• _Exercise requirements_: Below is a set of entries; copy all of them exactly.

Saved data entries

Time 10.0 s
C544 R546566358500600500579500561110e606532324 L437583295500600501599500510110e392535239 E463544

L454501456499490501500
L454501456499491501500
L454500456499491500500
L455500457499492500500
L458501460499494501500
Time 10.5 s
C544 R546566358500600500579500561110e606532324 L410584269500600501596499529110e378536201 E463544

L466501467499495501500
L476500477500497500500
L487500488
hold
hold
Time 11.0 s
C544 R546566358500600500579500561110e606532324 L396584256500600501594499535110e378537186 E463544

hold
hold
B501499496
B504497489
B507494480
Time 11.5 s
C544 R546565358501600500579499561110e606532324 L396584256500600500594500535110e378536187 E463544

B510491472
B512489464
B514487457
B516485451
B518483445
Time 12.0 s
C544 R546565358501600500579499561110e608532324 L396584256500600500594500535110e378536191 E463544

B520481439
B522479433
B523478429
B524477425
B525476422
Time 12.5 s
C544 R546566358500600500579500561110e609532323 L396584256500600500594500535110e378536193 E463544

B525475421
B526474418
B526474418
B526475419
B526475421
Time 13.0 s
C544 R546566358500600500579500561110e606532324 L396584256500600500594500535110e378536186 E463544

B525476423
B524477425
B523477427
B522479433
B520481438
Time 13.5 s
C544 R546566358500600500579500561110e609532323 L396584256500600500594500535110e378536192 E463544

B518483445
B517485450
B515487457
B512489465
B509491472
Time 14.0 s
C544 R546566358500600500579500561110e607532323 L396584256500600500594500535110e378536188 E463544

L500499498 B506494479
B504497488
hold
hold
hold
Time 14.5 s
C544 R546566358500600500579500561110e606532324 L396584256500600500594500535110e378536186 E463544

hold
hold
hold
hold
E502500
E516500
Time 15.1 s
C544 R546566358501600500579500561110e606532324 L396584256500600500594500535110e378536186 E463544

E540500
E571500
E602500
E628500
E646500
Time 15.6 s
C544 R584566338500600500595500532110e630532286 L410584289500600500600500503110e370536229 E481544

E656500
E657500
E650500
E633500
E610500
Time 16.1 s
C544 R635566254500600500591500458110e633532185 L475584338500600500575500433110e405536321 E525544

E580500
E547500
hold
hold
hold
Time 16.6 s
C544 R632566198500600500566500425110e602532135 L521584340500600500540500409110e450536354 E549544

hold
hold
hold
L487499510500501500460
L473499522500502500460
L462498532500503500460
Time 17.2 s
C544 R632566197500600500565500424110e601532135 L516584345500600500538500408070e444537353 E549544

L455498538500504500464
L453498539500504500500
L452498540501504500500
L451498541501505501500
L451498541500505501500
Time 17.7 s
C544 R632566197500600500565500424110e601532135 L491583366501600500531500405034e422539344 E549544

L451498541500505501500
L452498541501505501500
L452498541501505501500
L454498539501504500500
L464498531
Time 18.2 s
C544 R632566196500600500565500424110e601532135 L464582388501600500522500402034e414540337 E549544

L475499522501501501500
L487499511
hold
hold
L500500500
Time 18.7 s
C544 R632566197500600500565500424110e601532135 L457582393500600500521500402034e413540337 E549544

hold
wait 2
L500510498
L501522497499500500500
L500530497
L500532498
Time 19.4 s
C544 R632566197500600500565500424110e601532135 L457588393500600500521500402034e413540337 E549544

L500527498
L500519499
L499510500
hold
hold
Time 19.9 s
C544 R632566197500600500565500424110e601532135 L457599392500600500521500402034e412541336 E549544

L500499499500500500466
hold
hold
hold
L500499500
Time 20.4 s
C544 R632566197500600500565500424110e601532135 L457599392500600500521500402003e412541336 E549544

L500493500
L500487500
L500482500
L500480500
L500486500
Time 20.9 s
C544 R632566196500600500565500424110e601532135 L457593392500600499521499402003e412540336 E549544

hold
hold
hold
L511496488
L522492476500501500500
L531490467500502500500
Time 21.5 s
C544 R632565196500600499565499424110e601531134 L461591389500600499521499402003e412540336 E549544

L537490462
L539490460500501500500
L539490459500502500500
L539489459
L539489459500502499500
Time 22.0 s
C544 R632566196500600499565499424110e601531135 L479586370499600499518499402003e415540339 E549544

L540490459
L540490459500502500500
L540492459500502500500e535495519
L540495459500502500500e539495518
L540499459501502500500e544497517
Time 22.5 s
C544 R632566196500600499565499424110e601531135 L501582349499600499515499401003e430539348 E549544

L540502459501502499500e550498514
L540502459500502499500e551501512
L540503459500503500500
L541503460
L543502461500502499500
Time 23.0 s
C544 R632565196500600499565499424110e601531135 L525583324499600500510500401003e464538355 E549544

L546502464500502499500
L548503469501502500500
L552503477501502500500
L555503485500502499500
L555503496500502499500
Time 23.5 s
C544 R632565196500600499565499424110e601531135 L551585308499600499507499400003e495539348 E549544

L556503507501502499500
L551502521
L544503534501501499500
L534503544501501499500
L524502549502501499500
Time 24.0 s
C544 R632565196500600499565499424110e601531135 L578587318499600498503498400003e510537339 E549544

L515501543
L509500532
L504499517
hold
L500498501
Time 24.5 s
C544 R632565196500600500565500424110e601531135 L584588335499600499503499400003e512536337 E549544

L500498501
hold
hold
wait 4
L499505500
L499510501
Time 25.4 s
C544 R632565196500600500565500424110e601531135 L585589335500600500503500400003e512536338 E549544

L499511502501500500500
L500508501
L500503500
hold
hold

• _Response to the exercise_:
Time 10.0 s
C544 R546566358500600500579500561110e606532324 L437583295500600501599500510110e392535239 E463544

L454501456499490501500
L454501456499491501500
L454500456499491500500
L455500457499492500500
L458501460499494501500
Time 10.5 s
C544 R546566358500600500579500561110e606532324 L410584269500600501596499529110e378536201 E463544

L466501467499495501500
L476500477500497500500
L487500488
hold
hold
Time 11.0 s
C544 R546566358500600500579500561110e606532324 L396584256500600501594499535110e378537186 E463544

hold
hold
B501499496
B504497489
B507494480
Time 11.5 s
C544 R546565358501600500579499561110e606532324 L396584256500600500594500535110e378536187 E463544

B510491472
B512489464
B514487457
B516485451
B518483445
Time 12.0 s
C544 R546565358501600500579499561110e608532324 L396584256500600500594500535110e378536191 E463544

B520481439
B522479433
B523478429
B524477425
B525476422
Time 12.5 s
C544 R546566358500600500579500561110e609532323 L396584256500600500594500535110e378536193 E463544

B525475421
B526474418
B526474418
B526475419
B526475421
Time 13.0 s
C544 R546566358500600500579500561110e606532324 L396584256500600500594500535110e378536186 E463544

B525476423
B524477425
B523477427
B522479433
B520481438
Time 13.5 s
C544 R546566358500600500579500561110e609532323 L396584256500600500594500535110e378536192 E463544

B518483445
B517485450
B515487457
B512489465
B509491472
Time 14.0 s
C544 R546566358500600500579500561110e607532323 L396584256500600500594500535110e378536188 E463544

L500499498 B506494479
B504497488
hold
hold
hold
Time 14.5 s
C544 R546566358500600500579500561110e606532324 L396584256500600500594500535110e378536186 E463544

hold
hold
hold
hold
E502500
E516500
Time 15.1 s
C544 R546566358501600500579500561110e606532324 L396584256500600500594500535110e378536186 E463544

E540500
E571500
E602500
E628500
E646500
Time 15.6 s
C544 R584566338500600500595500532110e630532286 L410584289500600500600500503110e370536229 E481544

E656500
E657500
E650500
E633500
E610500
Time 16.1 s
C544 R635566254500600500591500458110e633532185 L475584338500600500575500433110e405536321 E525544

E580500
E547500
hold
hold
hold
Time 16.6 s
C544 R632566198500600500566500425110e602532135 L521584340500600500540500409110e450536354 E549544

hold
hold
hold
L487499510500501500460
L473499522500502500460
L462498532500503500460
Time 17.2 s
C544 R632566197500600500565500424110e601532135 L516584345500600500538500408070e444537353 E549544

L455498538500504500464
L453498539500504500500
L452498540501504500500
L451498541501505501500
L451498541500505501500
Time 17.7 s
C544 R632566197500600500565500424110e601532135 L491583366501600500531500405034e422539344 E549544

L451498541500505501500
L452498541501505501500
L452498541501505501500
L454498539501504500500
L464498531
Time 18.2 s
C544 R632566196500600500565500424110e601532135 L464582388501600500522500402034e414540337 E549544

L475499522501501501500
L487499511
hold
hold
L500500500
Time 18.7 s
C544 R632566197500600500565500424110e601532135 L457582393500600500521500402034e413540337 E549544

hold
wait 2
L500510498
L501522497499500500500
L500530497
L500532498
Time 19.4 s
C544 R632566197500600500565500424110e601532135 L457588393500600500521500402034e413540337 E549544

L500527498
L500519499
L499510500
hold
hold
Time 19.9 s
C544 R632566197500600500565500424110e601532135 L457599392500600500521500402034e412541336 E549544

L500499499500500500466
hold
hold
hold
L500499500
Time 20.4 s
C544 R632566197500600500565500424110e601532135 L457599392500600500521500402003e412541336 E549544

L500493500
L500487500
L500482500
L500480500
L500486500
Time 20.9 s
C544 R632566196500600500565500424110e601532135 L457593392500600499521499402003e412540336 E549544

hold
hold
hold
L511496488
L522492476500501500500
L531490467500502500500
Time 21.5 s
C544 R632565196500600499565499424110e601531134 L461591389500600499521499402003e412540336 E549544

L537490462
L539490460500501500500
L539490459500502500500
L539489459
L539489459500502499500
Time 22.0 s
C544 R632566196500600499565499424110e601531135 L479586370499600499518499402003e415540339 E549544

L540490459
L540490459500502500500
L540492459500502500500e535495519
L540495459500502500500e539495518
L540499459501502500500e544497517
Time 22.5 s
C544 R632566196500600499565499424110e601531135 L501582349499600499515499401003e430539348 E549544

L540502459501502499500e550498514
L540502459500502499500e551501512
L540503459500503500500
L541503460
L543502461500502499500
Time 23.0 s
C544 R632565196500600499565499424110e601531135 L525583324499600500510500401003e464538355 E549544

L546502464500502499500
L548503469501502500500
L552503477501502500500
L555503485500502499500
L555503496500502499500
Time 23.5 s
C544 R632565196500600499565499424110e601531135 L551585308499600499507499400003e495539348 E549544

L556503507501502499500
L551502521
L544503534501501499500
L534503544501501499500
L524502549502501499500
Time 24.0 s
C544 R632565196500600499565499424110e601531135 L578587318499600498503498400003e510537339 E549544

L515501543
L509500532
L504499517
hold
L500498501
Time 24.5 s
C544 R632565196500600500565500424110e601531135 L584588335499600499503499400003e512536337 E549544

L500498501
hold
hold
wait 4
L499505500
L499510501
Time 25.4 s
C544 R632565196500600500565500424110e601531135 L585589335500600500503500400003e512536338 E549544

L499511502501500500500
L500508501
L500503500
hold
hold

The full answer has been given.